The bill, which was tabled by Greens MP David Shoebridge in NSW Parliament in May, seeks to expand the definition of fresh evidence, which would allow a second retrial application to be made in exceptional circumstances.
It is currently with the Standing Committee on Law and Justice for inquiry and report ... and hence the request for submissions.
In an interview with the Guardian Mr Shoebridge said he strongly encouraged anyone who was concerned about the double jeopardy laws to write a submission ... no matter how simple or complex.
"These laws don't always deliver justice," Mr Shoebridge said.
"And I would particularly encourage members of the legal community to consider this because there is more than one view in the legal community about these laws."
He said while some held "absolute views" about double jeopardy, there were others, like himself, who believed "the system can misfire" and that needs to be recognised in the law.
"I don't believe it is black and white."
In layman's terms, the amendment seeks to allow evidence to be viewed as 'fresh' if it was previously provided to a court, but rejected because of tough rules.
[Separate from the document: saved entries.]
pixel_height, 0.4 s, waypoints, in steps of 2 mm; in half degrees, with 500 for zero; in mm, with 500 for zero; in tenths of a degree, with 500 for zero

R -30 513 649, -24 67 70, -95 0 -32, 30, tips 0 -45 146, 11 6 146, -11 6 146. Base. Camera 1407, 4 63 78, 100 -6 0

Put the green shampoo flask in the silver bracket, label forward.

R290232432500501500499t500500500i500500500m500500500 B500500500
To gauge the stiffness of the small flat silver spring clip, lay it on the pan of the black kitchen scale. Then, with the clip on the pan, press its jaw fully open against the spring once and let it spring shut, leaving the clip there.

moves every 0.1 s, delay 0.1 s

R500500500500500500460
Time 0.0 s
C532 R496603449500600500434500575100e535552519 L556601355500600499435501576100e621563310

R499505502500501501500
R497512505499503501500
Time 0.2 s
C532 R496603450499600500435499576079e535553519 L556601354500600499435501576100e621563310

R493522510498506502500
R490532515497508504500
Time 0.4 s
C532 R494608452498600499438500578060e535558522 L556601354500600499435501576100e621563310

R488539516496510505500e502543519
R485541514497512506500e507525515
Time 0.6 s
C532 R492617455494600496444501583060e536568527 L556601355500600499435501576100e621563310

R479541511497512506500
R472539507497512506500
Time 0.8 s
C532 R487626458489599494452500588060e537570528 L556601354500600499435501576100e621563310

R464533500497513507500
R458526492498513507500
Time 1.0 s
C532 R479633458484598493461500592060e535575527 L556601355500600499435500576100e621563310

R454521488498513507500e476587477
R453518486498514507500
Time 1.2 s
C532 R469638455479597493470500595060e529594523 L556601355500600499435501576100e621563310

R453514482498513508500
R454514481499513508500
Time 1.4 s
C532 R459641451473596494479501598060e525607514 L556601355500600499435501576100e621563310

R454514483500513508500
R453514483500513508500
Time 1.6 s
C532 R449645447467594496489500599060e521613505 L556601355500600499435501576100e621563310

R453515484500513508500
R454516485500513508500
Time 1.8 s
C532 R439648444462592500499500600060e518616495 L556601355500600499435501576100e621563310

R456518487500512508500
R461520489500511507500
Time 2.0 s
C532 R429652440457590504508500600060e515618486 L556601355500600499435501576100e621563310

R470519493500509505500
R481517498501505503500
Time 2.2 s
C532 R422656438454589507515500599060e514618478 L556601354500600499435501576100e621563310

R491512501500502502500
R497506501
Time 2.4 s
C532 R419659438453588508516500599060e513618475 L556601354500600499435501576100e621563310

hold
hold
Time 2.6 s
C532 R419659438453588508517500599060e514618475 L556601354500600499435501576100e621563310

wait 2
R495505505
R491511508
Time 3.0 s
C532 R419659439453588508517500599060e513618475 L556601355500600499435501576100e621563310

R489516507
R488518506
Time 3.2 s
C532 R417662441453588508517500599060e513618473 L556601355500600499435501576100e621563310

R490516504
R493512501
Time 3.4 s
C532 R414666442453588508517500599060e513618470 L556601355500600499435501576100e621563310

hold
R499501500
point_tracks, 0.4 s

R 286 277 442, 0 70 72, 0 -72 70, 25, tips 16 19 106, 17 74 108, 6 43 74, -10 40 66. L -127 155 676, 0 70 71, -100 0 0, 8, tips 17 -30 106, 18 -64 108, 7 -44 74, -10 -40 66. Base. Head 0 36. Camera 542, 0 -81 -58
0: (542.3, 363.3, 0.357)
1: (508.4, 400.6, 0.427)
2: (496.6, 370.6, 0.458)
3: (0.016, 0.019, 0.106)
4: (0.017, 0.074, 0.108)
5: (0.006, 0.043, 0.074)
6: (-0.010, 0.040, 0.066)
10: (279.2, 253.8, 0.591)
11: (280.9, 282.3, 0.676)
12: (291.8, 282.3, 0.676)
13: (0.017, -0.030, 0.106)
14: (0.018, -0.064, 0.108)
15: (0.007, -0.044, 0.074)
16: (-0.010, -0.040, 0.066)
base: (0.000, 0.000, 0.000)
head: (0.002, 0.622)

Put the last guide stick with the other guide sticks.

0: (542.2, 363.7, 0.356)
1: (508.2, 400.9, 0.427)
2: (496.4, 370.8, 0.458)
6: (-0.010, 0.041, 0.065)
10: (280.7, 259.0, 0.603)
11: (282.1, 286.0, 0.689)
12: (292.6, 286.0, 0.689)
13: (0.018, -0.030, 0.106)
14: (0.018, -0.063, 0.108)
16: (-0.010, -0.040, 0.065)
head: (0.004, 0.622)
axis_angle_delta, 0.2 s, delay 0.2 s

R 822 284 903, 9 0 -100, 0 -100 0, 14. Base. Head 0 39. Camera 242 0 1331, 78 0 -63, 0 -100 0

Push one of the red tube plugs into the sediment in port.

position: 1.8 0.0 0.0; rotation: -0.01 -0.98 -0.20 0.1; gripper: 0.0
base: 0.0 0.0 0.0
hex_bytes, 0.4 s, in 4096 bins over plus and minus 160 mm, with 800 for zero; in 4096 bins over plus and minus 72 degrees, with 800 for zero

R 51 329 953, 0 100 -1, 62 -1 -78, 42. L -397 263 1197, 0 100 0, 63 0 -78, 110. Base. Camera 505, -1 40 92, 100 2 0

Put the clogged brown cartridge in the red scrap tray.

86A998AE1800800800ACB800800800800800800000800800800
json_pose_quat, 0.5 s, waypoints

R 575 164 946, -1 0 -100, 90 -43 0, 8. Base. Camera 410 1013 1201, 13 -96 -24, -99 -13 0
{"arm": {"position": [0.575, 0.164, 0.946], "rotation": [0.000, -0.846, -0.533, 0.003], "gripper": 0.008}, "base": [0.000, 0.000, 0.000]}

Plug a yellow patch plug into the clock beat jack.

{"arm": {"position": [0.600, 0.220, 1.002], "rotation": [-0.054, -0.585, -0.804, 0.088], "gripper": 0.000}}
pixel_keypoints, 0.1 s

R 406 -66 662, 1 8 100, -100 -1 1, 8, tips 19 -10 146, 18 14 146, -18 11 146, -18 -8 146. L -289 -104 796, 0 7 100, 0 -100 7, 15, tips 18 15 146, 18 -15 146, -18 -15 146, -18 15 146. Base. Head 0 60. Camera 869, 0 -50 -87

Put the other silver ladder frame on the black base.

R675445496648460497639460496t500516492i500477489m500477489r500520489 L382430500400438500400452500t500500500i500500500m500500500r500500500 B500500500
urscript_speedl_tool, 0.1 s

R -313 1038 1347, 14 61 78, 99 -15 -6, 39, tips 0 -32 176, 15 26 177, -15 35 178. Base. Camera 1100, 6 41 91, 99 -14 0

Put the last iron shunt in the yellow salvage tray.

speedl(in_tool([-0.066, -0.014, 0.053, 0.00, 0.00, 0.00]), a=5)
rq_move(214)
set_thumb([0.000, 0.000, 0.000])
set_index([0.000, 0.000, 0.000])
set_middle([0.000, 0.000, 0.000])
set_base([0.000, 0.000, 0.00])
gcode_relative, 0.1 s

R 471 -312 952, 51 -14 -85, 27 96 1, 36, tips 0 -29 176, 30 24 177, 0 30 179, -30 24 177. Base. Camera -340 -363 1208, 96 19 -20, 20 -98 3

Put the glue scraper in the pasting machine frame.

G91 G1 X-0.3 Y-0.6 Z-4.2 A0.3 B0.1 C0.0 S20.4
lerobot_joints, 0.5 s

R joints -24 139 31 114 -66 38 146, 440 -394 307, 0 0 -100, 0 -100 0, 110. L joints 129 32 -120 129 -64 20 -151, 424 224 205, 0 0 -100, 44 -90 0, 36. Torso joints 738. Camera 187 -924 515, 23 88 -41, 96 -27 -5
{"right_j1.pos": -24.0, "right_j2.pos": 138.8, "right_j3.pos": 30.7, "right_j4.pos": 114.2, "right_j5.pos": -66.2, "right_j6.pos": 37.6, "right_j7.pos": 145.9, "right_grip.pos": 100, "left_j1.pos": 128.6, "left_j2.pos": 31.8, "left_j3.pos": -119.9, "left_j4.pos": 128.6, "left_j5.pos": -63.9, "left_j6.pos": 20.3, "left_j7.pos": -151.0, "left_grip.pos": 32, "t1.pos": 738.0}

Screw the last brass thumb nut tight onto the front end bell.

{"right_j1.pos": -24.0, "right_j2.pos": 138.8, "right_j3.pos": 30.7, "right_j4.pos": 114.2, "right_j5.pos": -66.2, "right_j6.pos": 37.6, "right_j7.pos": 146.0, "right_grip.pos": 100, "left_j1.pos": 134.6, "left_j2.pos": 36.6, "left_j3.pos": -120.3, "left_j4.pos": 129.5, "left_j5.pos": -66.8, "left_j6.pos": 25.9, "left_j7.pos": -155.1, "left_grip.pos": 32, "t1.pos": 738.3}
If those rules have now changed, then the evidence would be seen as 'fresh' if presented at a later trial.
He said he and other committee members were in Bowraville on Monday for a private briefing with the families, and he thanked his colleagues for that.
"This is an inquiry into my bill to reform double jeopardy law ... but there may well be alternative ways of obtaining the same result, which is why I for one encourage all ideas."